Fri, 14 Apr 2000 20:21:44 +0200

> -----Original Message-----
> From: Tony Rossignol [mailto:tonyr@ep.newtimes.com]
> Sent: 14 April 2000 19:19
> To: Marcus Collins; zope-dev@zope.org
> Subject: Re: [Zope-dev] RE: [Zope] Re: Zope hanging (poss.
> threads-related)

> Thank you for starting this.  I'll try to gather up information 
> I've been trying to collect here and post it in the next few days.  

Thanks! Maybe you could also look at extending the DebugLogger output
(http://www.zope.org/Members/tseaver/Projects/HighlyAvailableZope/DebugLogge
r) and posting the results of any hanging there?

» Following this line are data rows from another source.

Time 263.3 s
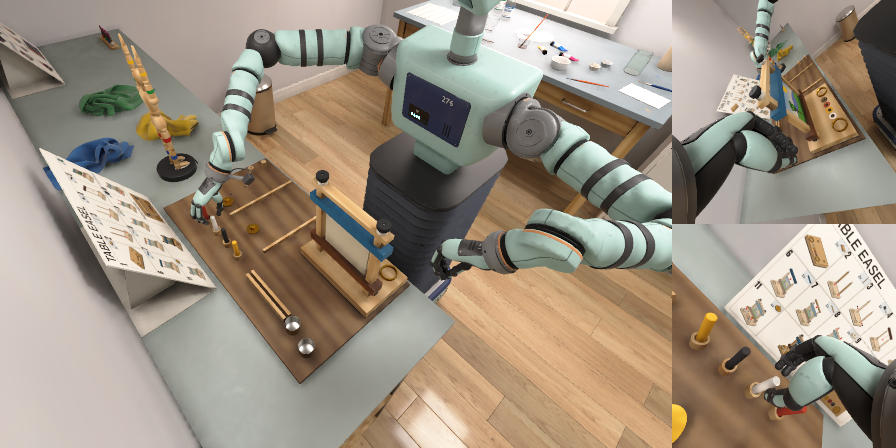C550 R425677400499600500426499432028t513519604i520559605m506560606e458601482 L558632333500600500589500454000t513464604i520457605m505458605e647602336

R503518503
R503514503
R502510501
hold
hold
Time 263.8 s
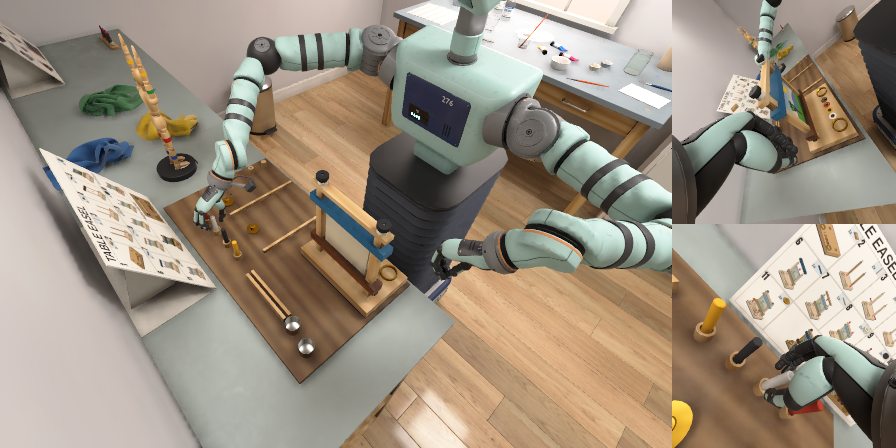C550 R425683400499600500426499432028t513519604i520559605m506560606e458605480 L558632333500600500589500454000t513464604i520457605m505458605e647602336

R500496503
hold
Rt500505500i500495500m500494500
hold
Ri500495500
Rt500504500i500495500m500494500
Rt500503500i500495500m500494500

> RE: could be zombie related -
> 
> Where might I find more info on this?  Could this zombie issue be
> present in FCGI as well?  

Amos Lattier remarked in
http://lists.zope.org/pipermail/zope-dev/2000-April/004194.html that:

  "The ZServer zombie stuff is to get rid of zombie client 
   connections, not zombie publishing threads. These are quite 
   different beasts."

I'm not yet grokking the whole picture, so I can't really answer to that.
Note that there is an outstanding issue in the Collector at
http://classic.zope.org:8080/Collector/954/view that might be related. As
you previously noted, there is no zombie_timeout in the FCGI server.

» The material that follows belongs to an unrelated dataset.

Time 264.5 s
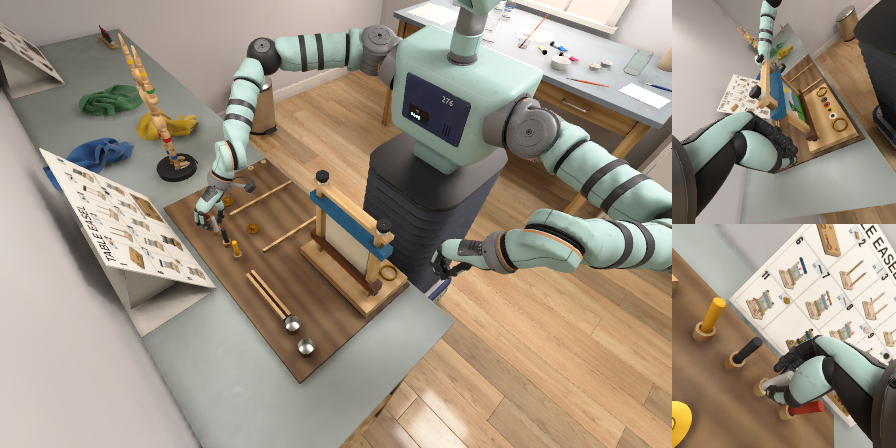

> We have noticed once restarts start they get worse when under a 
> load. I've been suspecting that the longer pages take to load the 
> more people are just stopping the page load, and this would/could 
> create a zombie. 

You'll sometimes note on the console or your logs something like the
following:

2000-04-14T14:00:26 ERROR(200) ZServer uncaptured python exception, closing
channel <PCGIChannel at 87567b0> (socket.error:(32, 'Broken pipe')
[/usr/local/Zope-2.1.6-src/ZServer/medusa/asynchat.py|initiate_send|211]
[/usr/local/Zope-2.1.6-src/ZServer/medusa/asyncore.py|send|237])

This occurs (I surmise) when the client closes the channel before ZServer
has sent its response. I presume the fact that it closes the channel would
mean no zombie, but I'd like to know more about this.

> The problem is I don't know how to identify or research what 
> is going on under the hood.  Could when someone terminates a 
> connection be an issue here?  I mean; if the request in queued 
> waiting for a thread might act differently than a request that is 
> being processed by Zope and waiting on a DB query, or even 
> termination once zope has already started passing results back 
> through the pipe.  Our restarts are so hard to tie down I'm
> guessing it's a very subtle issue or a combination of just the 
> wrong factors.

We have quite a number of the above errors occurring, and they seem to
correlate to people terminating the connection (or browser timeout), from
what I've seen internally. I also feel at a loss here, focussing on a very
small part of ZServer and possibly missing the big picture. 

> Just some more food for thought.

Thanks.

-- Marcus